Она слышала, как он вздохнул, подавляя смех.
— Мы не будем говорить, — ответил он. — Лучше составим список, чтобы ничего не забыть. Оставим разговоры и начнем, пожалуй. Как вам это?
Он положил руки ей на плечи, нежно, но упорно скользя вниз, пока не обхватил ладонями ее груди, одновременно лаская соски. Блаженство, сладкое и острое, как стрела, пронзило ее тело, и она задохнулась, хватая ртом воздух, в темноте, которая окружала ее, и только ее. Пенелопа была одна в этой кромешной тьме. Айвстон наблюдал за ней в свете послеполуденного солнца: ее чувства были обострены до предела, воспринимая едва различимый шум, доносившийся с улицы, скрип двери, хлопнувшей где-то в доме, чьи-то отдаленные шаги, наслаждаясь ощущением… рук Айвстона на своей груди. Его запах кружил ей голову. От него пахло дорогим одеколоном, гвоздичный оттенок которого заглушал мускусный привкус. Может быть, это был запах роз?
Айвстон вновь развязал шнуровку корсета, действуя неторопливо, и стянул его вниз, обнажив торс; воздух в оранжерее показался Пенелопе неожиданно прохладным. Она чувствовала себя грешницей и была уверена, что выглядит, как падшая женщина, но ей было все равно. Даже хуже. Ей это нравилось.
Айвстон провел руками по ее обнаженной груди, скользя кончиками пальцев вверх-вниз, по кругу, — мужчина, неспешно изучающий предмет вожделения. Он играл с ней, намеренно избегая сосков, в то время как она непроизвольно изгибалась всем телом навстречу его легким отрывистым движениям, когда он походя задевал их.

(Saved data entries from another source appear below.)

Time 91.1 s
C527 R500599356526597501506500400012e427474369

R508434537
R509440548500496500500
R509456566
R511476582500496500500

Она застонала, прикусив губу и прижав сжатые в кулаки руки к бокам, отдалась на милость этим откровенным любознательным пальцам.

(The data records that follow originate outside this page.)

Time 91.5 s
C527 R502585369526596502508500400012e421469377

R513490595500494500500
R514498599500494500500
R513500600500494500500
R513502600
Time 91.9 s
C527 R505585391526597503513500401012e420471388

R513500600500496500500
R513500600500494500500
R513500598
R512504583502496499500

— Так лучше? — прошептал он; его дыхание приятно щекотало кожу у соска, который он с легкой небрежностью ласкал языком.
— Незначительно, — дипломатично солгала она.
— Можешь оценить разницу? Я знаю, как ты ценишь точность во всем.

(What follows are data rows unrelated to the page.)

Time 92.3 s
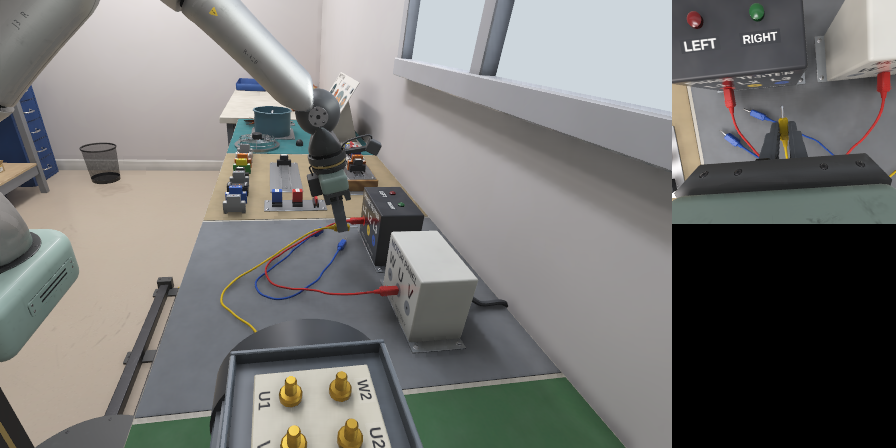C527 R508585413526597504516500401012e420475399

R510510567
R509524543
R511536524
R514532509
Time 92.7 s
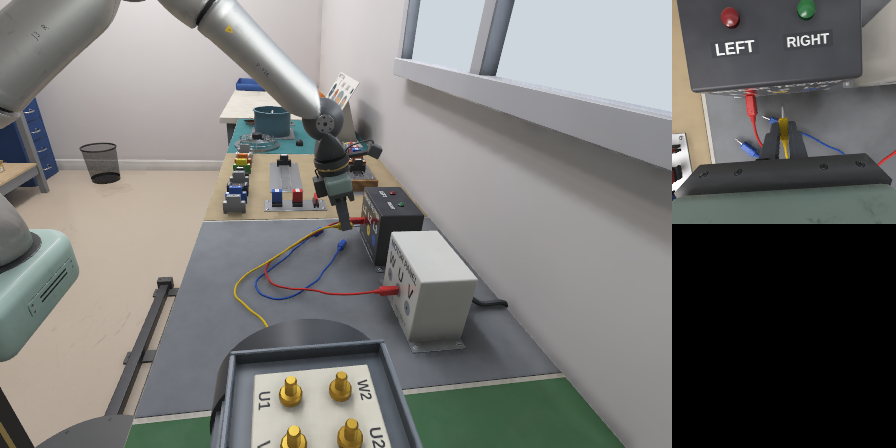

И с этими словами он поочередно нежно поцеловал каждый сосок, затем, обхватывая их губами, начал с силой посасывать и вдруг, притянув ее к себе, стал покусывать их. Она вздрогнула всем телом и застонала. Айвстон подхватил ее под ребра и заставил выпрямиться.
— Что скажешь, Пен? Нужна ли тебе темнота, или ты предпочитаешь сгореть при солнечном свете, что жарче любого пламени?
— Я думаю, лорд Айвстон, — сказала она, — это зависит от того, у кого в руках факел.
— И кто владеет факелом, который сжигает тебя?
Пенелопа не могла видеть его лица, но знала, точно знала, что он смотрит на нее и в ожидании ответа пламенеет от страсти, как тысяча солнц, которые зажигают его глаза синим огнем.
Она резко сорвала повязку и опустила руку, так что концы ее беспорядочно свернулись на полу, и посмотрела ему прямо в глаза. Он стоял перед ней на коленях, глядя вверх, на ее бесстыдно обнаженную грудь, ища ответа в беззащитном взгляде черных глаз.